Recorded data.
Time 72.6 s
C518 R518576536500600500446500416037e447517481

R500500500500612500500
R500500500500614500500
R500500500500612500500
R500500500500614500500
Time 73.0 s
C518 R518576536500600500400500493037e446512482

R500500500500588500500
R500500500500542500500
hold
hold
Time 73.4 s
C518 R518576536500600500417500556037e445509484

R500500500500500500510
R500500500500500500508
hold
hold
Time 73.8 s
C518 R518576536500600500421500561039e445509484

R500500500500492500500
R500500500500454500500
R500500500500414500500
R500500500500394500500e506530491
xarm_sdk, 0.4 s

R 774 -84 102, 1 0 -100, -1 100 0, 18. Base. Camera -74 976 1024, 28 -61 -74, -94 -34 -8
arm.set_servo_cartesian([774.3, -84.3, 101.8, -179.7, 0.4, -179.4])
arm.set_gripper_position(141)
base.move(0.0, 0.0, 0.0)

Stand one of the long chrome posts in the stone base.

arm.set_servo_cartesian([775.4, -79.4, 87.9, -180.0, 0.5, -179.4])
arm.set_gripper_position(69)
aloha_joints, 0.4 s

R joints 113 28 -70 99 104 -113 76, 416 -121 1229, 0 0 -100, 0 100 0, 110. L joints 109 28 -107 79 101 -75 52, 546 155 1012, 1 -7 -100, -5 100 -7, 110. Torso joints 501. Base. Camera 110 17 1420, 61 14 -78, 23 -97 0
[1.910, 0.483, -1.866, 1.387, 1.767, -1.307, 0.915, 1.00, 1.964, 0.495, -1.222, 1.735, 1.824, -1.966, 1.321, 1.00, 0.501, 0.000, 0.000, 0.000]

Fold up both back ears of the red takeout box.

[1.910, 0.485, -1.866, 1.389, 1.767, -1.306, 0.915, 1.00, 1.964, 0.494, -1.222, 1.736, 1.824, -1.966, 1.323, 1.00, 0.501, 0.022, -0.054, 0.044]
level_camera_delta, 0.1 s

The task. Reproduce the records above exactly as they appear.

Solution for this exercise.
Time 72.6 s
C518 R518576536500600500446500416037e447517481

R500500500500612500500
R500500500500614500500
R500500500500612500500
R500500500500614500500
Time 73.0 s
C518 R518576536500600500400500493037e446512482

R500500500500588500500
R500500500500542500500
hold
hold
Time 73.4 s
C518 R518576536500600500417500556037e445509484

R500500500500500500510
R500500500500500500508
hold
hold
Time 73.8 s
C518 R518576536500600500421500561039e445509484

R500500500500492500500
R500500500500454500500
R500500500500414500500
R500500500500394500500e506530491
xarm_sdk, 0.4 s

R 774 -84 102, 1 0 -100, -1 100 0, 18. Base. Camera -74 976 1024, 28 -61 -74, -94 -34 -8
arm.set_servo_cartesian([774.3, -84.3, 101.8, -179.7, 0.4, -179.4])
arm.set_gripper_position(141)
base.move(0.0, 0.0, 0.0)

Stand one of the long chrome posts in the stone base.

arm.set_servo_cartesian([775.4, -79.4, 87.9, -180.0, 0.5, -179.4])
arm.set_gripper_position(69)
aloha_joints, 0.4 s

R joints 113 28 -70 99 104 -113 76, 416 -121 1229, 0 0 -100, 0 100 0, 110. L joints 109 28 -107 79 101 -75 52, 546 155 1012, 1 -7 -100, -5 100 -7, 110. Torso joints 501. Base. Camera 110 17 1420, 61 14 -78, 23 -97 0
[1.910, 0.483, -1.866, 1.387, 1.767, -1.307, 0.915, 1.00, 1.964, 0.495, -1.222, 1.735, 1.824, -1.966, 1.321, 1.00, 0.501, 0.000, 0.000, 0.000]

Fold up both back ears of the red takeout box.

[1.910, 0.485, -1.866, 1.389, 1.767, -1.306, 0.915, 1.00, 1.964, 0.494, -1.222, 1.736, 1.824, -1.966, 1.323, 1.00, 0.501, 0.022, -0.054, 0.044]
level_camera_delta, 0.1 s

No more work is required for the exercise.